Vorbilder? "Einstein, weil er seiner Zeit voraus und revolutionär war", sagt Stephan Wrage.
Profil
Querdenker Stephan Wrage
1972 wird Stephan Wrage in Hamburg geboren. Schon als Jugendlicher ist er begeisterter Segler und Lenkdrachenflieger.
1993 macht er sich als Berater für EDV- und Chipkartenlösungen selbstständig, hört aber bald wieder auf.

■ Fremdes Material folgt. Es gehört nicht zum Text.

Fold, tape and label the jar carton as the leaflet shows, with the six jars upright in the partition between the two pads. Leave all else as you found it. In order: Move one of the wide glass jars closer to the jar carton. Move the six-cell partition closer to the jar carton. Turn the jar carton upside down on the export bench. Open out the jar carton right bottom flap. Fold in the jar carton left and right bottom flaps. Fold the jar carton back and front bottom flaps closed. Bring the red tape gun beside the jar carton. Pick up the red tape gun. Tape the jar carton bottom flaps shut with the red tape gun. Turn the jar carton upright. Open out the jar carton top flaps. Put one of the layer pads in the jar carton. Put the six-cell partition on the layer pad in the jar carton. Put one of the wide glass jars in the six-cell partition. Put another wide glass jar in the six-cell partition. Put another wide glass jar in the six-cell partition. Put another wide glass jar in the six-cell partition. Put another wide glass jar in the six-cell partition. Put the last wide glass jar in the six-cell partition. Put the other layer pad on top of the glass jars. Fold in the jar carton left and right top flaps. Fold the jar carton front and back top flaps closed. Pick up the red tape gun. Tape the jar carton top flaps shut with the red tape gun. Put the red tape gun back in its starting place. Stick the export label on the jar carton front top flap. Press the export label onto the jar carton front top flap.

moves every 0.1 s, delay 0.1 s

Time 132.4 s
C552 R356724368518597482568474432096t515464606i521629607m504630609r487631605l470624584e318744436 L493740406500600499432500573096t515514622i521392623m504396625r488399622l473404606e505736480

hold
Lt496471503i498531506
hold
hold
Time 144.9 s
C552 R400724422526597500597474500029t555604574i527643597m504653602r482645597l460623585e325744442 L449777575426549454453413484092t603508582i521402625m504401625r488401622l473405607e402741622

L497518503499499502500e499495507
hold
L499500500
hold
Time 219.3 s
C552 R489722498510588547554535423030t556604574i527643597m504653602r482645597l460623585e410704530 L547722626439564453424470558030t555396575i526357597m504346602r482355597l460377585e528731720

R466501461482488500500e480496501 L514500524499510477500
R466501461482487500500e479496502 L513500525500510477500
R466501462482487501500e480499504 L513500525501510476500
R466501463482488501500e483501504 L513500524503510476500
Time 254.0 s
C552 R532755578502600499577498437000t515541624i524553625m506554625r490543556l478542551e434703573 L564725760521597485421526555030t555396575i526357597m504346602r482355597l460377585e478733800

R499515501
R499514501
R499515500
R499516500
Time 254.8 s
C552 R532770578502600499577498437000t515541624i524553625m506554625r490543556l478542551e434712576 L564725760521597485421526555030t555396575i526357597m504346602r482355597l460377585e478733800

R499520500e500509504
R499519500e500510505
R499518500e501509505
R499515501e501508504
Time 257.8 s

1994 beginnt er sein Studium zum Wirtschaftsingenieur mit den Schwerpunkten Maschinenbau, Logistik, Innovationsmanagement und Controlling. Er studiert an der TU Kaiserslautern und der TU Dresden und schließt mit Prädikatsexamen ab.
1997 arbeitet er im Rahmen seines Studiums an einem Fabrikneubau der SAD GmbH in Dresden, einem Unternehmen, das Antriebe fertigt.
2001 gründet Stephan Wrage Skysails.
2004 sticht „Jan Luiken“ in See, das erste Schiff mit einem Skysail.
2009 rüstet Skysails eine erste Serie von drei Frachtschiffen mit dem Drachenzug-System der neuesten Generation aus. Stephan Wrage lebt mit seiner langjährigen Lebensgefährtin in Hamburg.